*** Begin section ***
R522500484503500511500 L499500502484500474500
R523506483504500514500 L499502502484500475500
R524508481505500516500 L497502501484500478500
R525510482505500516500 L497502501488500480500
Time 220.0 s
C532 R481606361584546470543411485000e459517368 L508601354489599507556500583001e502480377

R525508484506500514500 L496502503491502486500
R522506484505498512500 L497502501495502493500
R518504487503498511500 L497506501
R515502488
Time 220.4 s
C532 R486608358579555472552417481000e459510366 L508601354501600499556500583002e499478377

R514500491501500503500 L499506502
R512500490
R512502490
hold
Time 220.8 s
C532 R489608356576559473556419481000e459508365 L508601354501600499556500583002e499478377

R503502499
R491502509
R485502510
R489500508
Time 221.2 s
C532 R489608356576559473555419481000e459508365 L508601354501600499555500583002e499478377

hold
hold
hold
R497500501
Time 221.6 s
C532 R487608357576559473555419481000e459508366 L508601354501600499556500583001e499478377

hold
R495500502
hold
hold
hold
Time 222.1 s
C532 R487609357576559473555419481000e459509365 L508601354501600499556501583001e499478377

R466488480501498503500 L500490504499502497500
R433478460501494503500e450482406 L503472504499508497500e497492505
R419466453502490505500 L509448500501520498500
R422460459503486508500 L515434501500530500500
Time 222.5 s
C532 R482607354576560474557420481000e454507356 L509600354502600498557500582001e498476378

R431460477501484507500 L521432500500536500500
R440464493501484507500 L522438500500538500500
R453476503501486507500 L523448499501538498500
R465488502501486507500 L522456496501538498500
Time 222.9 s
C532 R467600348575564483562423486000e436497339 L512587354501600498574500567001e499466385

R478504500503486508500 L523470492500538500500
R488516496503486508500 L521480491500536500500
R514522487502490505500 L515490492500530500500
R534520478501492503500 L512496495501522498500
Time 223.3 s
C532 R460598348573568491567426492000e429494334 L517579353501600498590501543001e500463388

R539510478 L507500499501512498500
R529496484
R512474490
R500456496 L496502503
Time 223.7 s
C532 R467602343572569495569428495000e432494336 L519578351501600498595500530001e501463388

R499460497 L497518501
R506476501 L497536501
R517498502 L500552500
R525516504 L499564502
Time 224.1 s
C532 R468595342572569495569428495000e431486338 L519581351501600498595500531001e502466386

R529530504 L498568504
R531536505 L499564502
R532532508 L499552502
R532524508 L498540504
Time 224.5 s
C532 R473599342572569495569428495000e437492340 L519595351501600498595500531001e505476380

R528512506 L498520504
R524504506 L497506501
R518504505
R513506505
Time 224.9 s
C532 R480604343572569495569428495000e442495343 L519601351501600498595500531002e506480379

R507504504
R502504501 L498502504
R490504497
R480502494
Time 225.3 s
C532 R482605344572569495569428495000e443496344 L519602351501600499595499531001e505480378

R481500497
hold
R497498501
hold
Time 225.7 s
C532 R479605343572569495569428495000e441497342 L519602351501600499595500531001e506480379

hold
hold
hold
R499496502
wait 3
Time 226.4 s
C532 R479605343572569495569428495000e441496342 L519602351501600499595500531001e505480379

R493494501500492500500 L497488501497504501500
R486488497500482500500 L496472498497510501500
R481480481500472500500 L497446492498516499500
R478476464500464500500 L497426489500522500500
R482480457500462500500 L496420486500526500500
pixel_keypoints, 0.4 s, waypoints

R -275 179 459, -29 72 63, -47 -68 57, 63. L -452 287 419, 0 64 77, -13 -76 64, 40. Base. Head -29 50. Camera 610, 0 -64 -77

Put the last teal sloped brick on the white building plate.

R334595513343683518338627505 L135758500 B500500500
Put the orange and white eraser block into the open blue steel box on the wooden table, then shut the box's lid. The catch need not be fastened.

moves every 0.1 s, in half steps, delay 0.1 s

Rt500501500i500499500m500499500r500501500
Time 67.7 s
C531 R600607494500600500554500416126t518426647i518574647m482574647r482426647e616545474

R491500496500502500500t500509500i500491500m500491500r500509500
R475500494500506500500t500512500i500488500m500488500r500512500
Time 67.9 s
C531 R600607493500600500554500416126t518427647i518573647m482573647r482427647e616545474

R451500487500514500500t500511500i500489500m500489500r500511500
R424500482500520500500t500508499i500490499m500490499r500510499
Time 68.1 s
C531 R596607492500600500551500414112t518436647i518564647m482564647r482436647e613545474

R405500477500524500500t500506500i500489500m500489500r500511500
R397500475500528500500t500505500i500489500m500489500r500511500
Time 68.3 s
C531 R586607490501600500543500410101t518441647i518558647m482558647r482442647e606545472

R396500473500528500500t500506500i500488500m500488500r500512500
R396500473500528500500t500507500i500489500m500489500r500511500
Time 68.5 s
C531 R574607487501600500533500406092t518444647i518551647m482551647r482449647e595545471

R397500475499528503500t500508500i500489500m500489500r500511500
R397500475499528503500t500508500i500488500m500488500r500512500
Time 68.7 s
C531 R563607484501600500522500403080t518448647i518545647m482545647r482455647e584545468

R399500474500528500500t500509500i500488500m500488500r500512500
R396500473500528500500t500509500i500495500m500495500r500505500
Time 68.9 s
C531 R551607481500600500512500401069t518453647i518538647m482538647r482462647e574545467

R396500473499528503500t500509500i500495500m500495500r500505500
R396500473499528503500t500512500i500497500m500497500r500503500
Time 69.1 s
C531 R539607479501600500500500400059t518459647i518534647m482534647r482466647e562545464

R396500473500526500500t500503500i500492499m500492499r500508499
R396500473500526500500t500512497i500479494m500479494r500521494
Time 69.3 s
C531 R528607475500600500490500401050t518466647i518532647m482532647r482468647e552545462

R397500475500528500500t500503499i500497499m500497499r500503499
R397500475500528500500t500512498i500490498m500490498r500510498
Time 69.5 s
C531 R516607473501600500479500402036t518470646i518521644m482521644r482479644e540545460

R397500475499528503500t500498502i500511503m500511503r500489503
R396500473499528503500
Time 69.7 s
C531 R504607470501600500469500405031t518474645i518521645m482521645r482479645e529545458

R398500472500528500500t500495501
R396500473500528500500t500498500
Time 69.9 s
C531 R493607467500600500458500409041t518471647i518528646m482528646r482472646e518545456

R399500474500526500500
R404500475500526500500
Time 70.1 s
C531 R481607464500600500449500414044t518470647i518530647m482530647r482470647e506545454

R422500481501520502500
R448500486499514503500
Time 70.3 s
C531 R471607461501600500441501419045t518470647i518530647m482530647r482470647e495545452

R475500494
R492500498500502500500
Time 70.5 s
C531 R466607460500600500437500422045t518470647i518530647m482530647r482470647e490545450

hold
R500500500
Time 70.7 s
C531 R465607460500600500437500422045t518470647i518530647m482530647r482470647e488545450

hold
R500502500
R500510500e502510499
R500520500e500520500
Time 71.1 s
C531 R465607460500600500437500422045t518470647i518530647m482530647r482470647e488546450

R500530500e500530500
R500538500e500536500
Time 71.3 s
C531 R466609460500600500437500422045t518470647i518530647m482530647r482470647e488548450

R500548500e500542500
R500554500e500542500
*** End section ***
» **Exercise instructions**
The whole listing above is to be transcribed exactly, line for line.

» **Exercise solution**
R522500484503500511500 L499500502484500474500
R523506483504500514500 L499502502484500475500
R524508481505500516500 L497502501484500478500
R525510482505500516500 L497502501488500480500
Time 220.0 s
C532 R481606361584546470543411485000e459517368 L508601354489599507556500583001e502480377

R525508484506500514500 L496502503491502486500
R522506484505498512500 L497502501495502493500
R518504487503498511500 L497506501
R515502488
Time 220.4 s
C532 R486608358579555472552417481000e459510366 L508601354501600499556500583002e499478377

R514500491501500503500 L499506502
R512500490
R512502490
hold
Time 220.8 s
C532 R489608356576559473556419481000e459508365 L508601354501600499556500583002e499478377

R503502499
R491502509
R485502510
R489500508
Time 221.2 s
C532 R489608356576559473555419481000e459508365 L508601354501600499555500583002e499478377

hold
hold
hold
R497500501
Time 221.6 s
C532 R487608357576559473555419481000e459508366 L508601354501600499556500583001e499478377

hold
R495500502
hold
hold
hold
Time 222.1 s
C532 R487609357576559473555419481000e459509365 L508601354501600499556501583001e499478377

R466488480501498503500 L500490504499502497500
R433478460501494503500e450482406 L503472504499508497500e497492505
R419466453502490505500 L509448500501520498500
R422460459503486508500 L515434501500530500500
Time 222.5 s
C532 R482607354576560474557420481000e454507356 L509600354502600498557500582001e498476378

R431460477501484507500 L521432500500536500500
R440464493501484507500 L522438500500538500500
R453476503501486507500 L523448499501538498500
R465488502501486507500 L522456496501538498500
Time 222.9 s
C532 R467600348575564483562423486000e436497339 L512587354501600498574500567001e499466385

R478504500503486508500 L523470492500538500500
R488516496503486508500 L521480491500536500500
R514522487502490505500 L515490492500530500500
R534520478501492503500 L512496495501522498500
Time 223.3 s
C532 R460598348573568491567426492000e429494334 L517579353501600498590501543001e500463388

R539510478 L507500499501512498500
R529496484
R512474490
R500456496 L496502503
Time 223.7 s
C532 R467602343572569495569428495000e432494336 L519578351501600498595500530001e501463388

R499460497 L497518501
R506476501 L497536501
R517498502 L500552500
R525516504 L499564502
Time 224.1 s
C532 R468595342572569495569428495000e431486338 L519581351501600498595500531001e502466386

R529530504 L498568504
R531536505 L499564502
R532532508 L499552502
R532524508 L498540504
Time 224.5 s
C532 R473599342572569495569428495000e437492340 L519595351501600498595500531001e505476380

R528512506 L498520504
R524504506 L497506501
R518504505
R513506505
Time 224.9 s
C532 R480604343572569495569428495000e442495343 L519601351501600498595500531002e506480379

R507504504
R502504501 L498502504
R490504497
R480502494
Time 225.3 s
C532 R482605344572569495569428495000e443496344 L519602351501600499595499531001e505480378

R481500497
hold
R497498501
hold
Time 225.7 s
C532 R479605343572569495569428495000e441497342 L519602351501600499595500531001e506480379

hold
hold
hold
R499496502
wait 3
Time 226.4 s
C532 R479605343572569495569428495000e441496342 L519602351501600499595500531001e505480379

R493494501500492500500 L497488501497504501500
R486488497500482500500 L496472498497510501500
R481480481500472500500 L497446492498516499500
R478476464500464500500 L497426489500522500500
R482480457500462500500 L496420486500526500500
pixel_keypoints, 0.4 s, waypoints

R -275 179 459, -29 72 63, -47 -68 57, 63. L -452 287 419, 0 64 77, -13 -76 64, 40. Base. Head -29 50. Camera 610, 0 -64 -77

Put the last teal sloped brick on the white building plate.

R334595513343683518338627505 L135758500 B500500500
Put the orange and white eraser block into the open blue steel box on the wooden table, then shut the box's lid. The catch need not be fastened.

moves every 0.1 s, in half steps, delay 0.1 s

Rt500501500i500499500m500499500r500501500
Time 67.7 s
C531 R600607494500600500554500416126t518426647i518574647m482574647r482426647e616545474

R491500496500502500500t500509500i500491500m500491500r500509500
R475500494500506500500t500512500i500488500m500488500r500512500
Time 67.9 s
C531 R600607493500600500554500416126t518427647i518573647m482573647r482427647e616545474

R451500487500514500500t500511500i500489500m500489500r500511500
R424500482500520500500t500508499i500490499m500490499r500510499
Time 68.1 s
C531 R596607492500600500551500414112t518436647i518564647m482564647r482436647e613545474

R405500477500524500500t500506500i500489500m500489500r500511500
R397500475500528500500t500505500i500489500m500489500r500511500
Time 68.3 s
C531 R586607490501600500543500410101t518441647i518558647m482558647r482442647e606545472

R396500473500528500500t500506500i500488500m500488500r500512500
R396500473500528500500t500507500i500489500m500489500r500511500
Time 68.5 s
C531 R574607487501600500533500406092t518444647i518551647m482551647r482449647e595545471

R397500475499528503500t500508500i500489500m500489500r500511500
R397500475499528503500t500508500i500488500m500488500r500512500
Time 68.7 s
C531 R563607484501600500522500403080t518448647i518545647m482545647r482455647e584545468

R399500474500528500500t500509500i500488500m500488500r500512500
R396500473500528500500t500509500i500495500m500495500r500505500
Time 68.9 s
C531 R551607481500600500512500401069t518453647i518538647m482538647r482462647e574545467

R396500473499528503500t500509500i500495500m500495500r500505500
R396500473499528503500t500512500i500497500m500497500r500503500
Time 69.1 s
C531 R539607479501600500500500400059t518459647i518534647m482534647r482466647e562545464

R396500473500526500500t500503500i500492499m500492499r500508499
R396500473500526500500t500512497i500479494m500479494r500521494
Time 69.3 s
C531 R528607475500600500490500401050t518466647i518532647m482532647r482468647e552545462

R397500475500528500500t500503499i500497499m500497499r500503499
R397500475500528500500t500512498i500490498m500490498r500510498
Time 69.5 s
C531 R516607473501600500479500402036t518470646i518521644m482521644r482479644e540545460

R397500475499528503500t500498502i500511503m500511503r500489503
R396500473499528503500
Time 69.7 s
C531 R504607470501600500469500405031t518474645i518521645m482521645r482479645e529545458

R398500472500528500500t500495501
R396500473500528500500t500498500
Time 69.9 s
C531 R493607467500600500458500409041t518471647i518528646m482528646r482472646e518545456

R399500474500526500500
R404500475500526500500
Time 70.1 s
C531 R481607464500600500449500414044t518470647i518530647m482530647r482470647e506545454

R422500481501520502500
R448500486499514503500
Time 70.3 s
C531 R471607461501600500441501419045t518470647i518530647m482530647r482470647e495545452

R475500494
R492500498500502500500
Time 70.5 s
C531 R466607460500600500437500422045t518470647i518530647m482530647r482470647e490545450

hold
R500500500
Time 70.7 s
C531 R465607460500600500437500422045t518470647i518530647m482530647r482470647e488545450

hold
R500502500
R500510500e502510499
R500520500e500520500
Time 71.1 s
C531 R465607460500600500437500422045t518470647i518530647m482530647r482470647e488546450

R500530500e500530500
R500538500e500536500
Time 71.3 s
C531 R466609460500600500437500422045t518470647i518530647m482530647r482470647e488548450

R500548500e500542500
R500554500e500542500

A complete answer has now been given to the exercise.